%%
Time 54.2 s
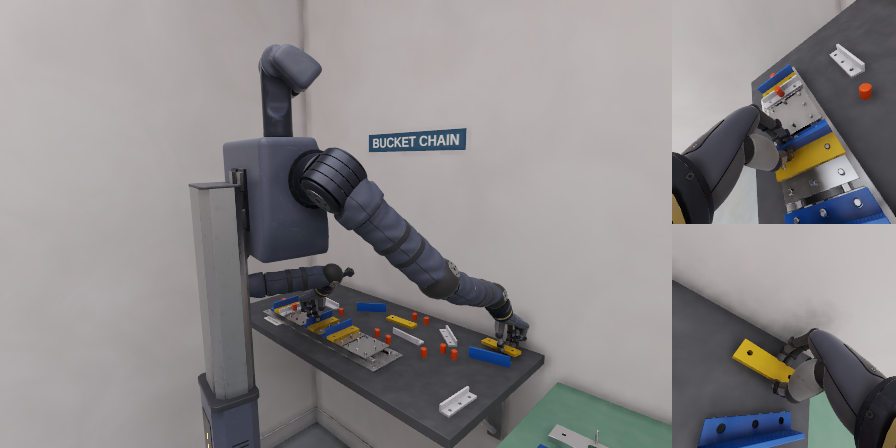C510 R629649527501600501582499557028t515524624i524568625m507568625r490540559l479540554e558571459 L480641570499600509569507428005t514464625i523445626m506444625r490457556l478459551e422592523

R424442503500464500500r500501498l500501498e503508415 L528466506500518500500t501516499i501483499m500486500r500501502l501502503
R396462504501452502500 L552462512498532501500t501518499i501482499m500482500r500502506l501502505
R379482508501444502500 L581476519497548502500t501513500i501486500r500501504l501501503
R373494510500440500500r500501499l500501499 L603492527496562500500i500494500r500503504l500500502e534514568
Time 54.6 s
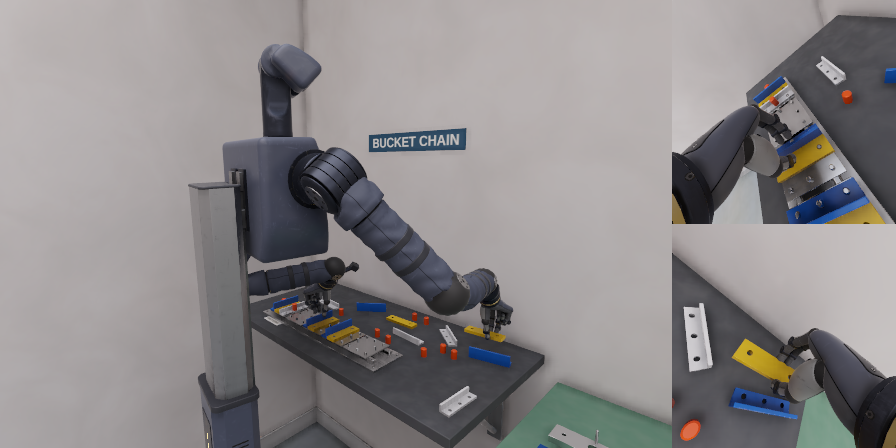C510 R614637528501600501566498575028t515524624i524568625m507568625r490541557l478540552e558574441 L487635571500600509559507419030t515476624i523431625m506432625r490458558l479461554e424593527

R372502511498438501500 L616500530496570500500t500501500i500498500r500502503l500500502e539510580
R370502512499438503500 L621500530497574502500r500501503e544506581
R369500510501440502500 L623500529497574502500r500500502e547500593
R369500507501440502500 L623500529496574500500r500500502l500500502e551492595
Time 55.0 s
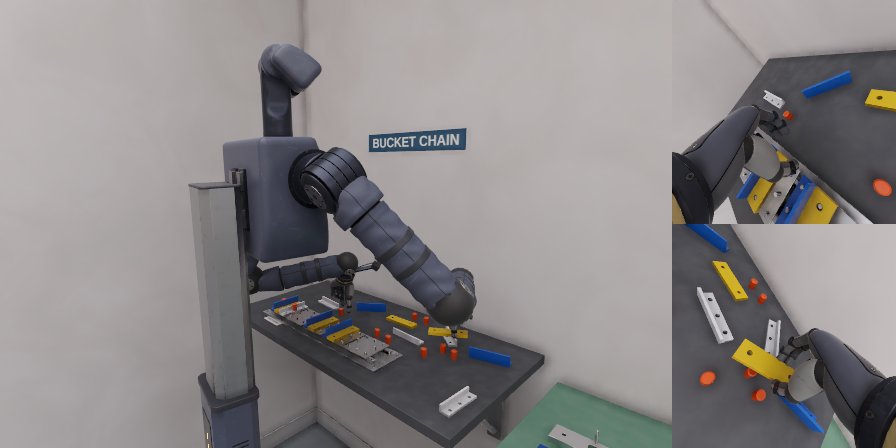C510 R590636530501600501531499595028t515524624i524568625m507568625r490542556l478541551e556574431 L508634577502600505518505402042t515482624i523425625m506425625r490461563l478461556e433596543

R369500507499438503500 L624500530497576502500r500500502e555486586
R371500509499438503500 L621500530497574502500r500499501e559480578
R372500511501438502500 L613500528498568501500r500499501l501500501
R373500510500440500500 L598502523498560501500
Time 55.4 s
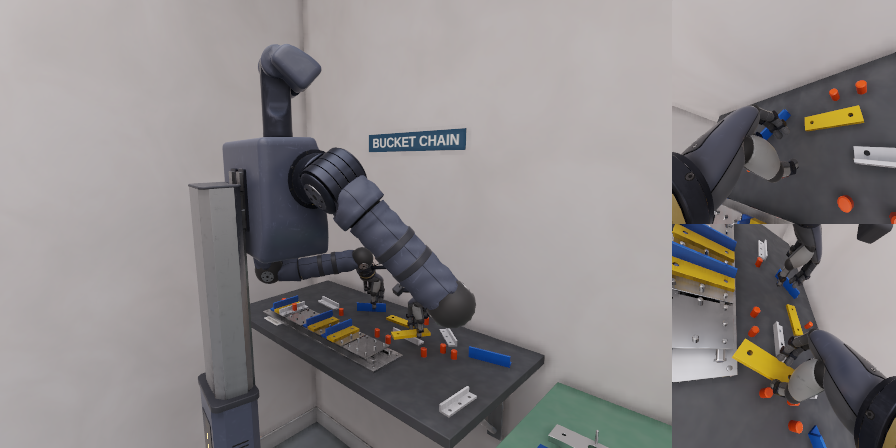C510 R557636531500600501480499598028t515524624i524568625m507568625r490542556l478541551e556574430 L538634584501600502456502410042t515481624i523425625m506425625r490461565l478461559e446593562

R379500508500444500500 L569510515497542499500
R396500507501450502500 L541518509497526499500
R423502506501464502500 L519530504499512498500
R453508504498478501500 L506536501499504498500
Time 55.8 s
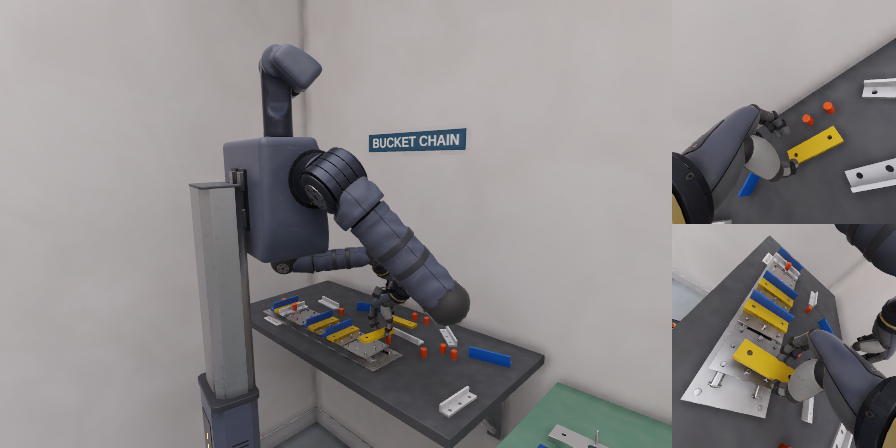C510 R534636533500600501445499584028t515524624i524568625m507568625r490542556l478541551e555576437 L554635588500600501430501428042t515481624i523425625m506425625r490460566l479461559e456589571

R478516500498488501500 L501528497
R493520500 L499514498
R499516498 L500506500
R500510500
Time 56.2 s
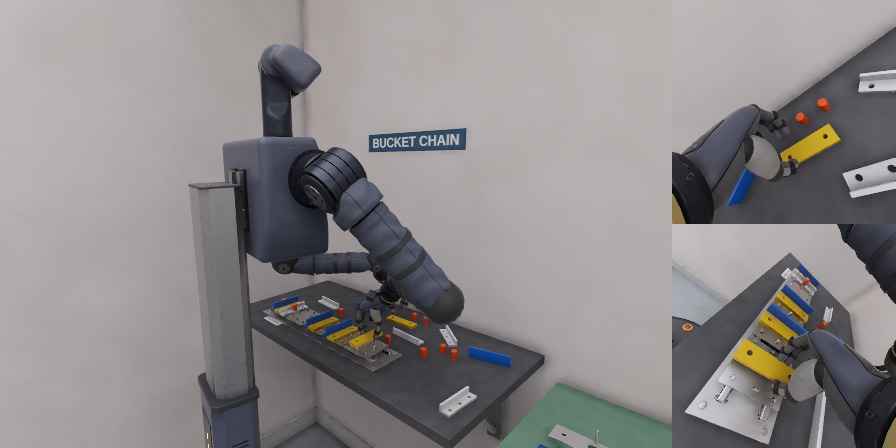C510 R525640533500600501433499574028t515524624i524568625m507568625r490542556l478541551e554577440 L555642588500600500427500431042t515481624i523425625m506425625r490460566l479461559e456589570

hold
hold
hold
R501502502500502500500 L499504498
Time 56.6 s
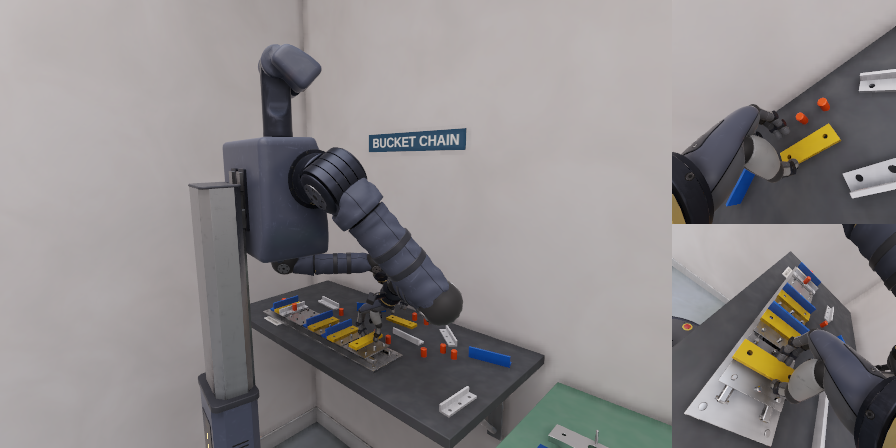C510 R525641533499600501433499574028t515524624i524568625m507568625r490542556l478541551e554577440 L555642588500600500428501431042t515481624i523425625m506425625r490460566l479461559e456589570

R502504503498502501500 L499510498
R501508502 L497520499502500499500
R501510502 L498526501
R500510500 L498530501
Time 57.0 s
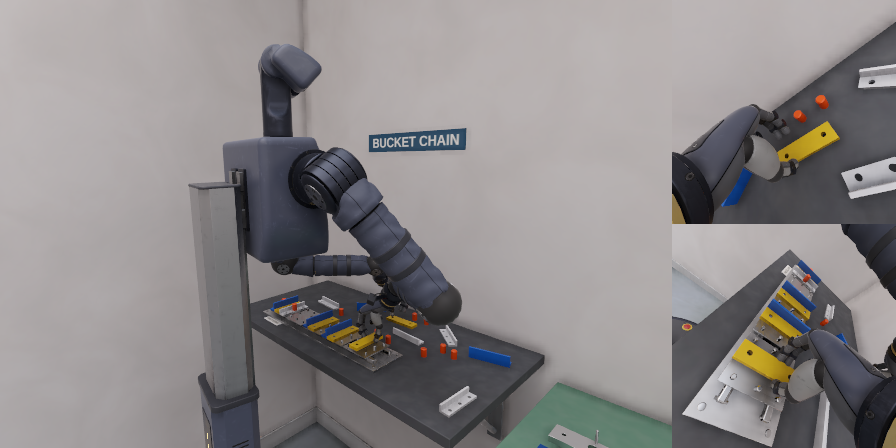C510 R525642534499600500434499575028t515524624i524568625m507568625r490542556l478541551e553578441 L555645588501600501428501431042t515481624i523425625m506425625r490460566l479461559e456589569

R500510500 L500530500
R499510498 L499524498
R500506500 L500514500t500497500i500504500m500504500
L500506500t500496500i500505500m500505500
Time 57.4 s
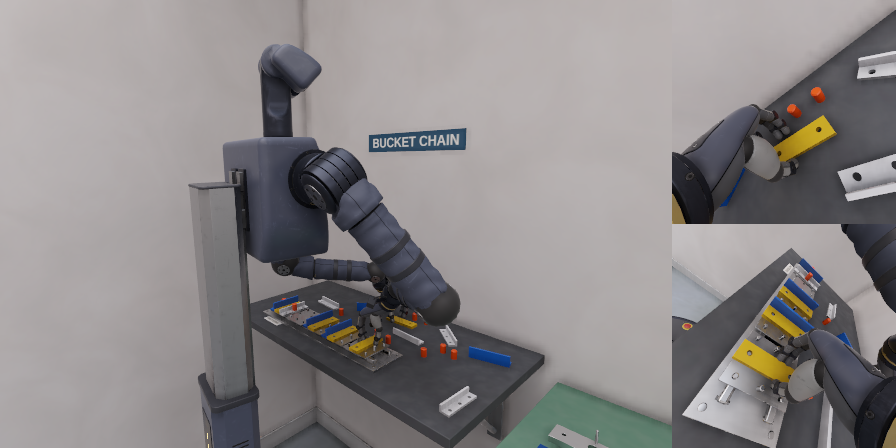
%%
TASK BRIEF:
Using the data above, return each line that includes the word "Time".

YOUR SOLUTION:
Time 54.2 s
Time 54.6 s
Time 55.0 s
Time 55.4 s
Time 55.8 s
Time 56.2 s
Time 56.6 s
Time 57.0 s
Time 57.4 s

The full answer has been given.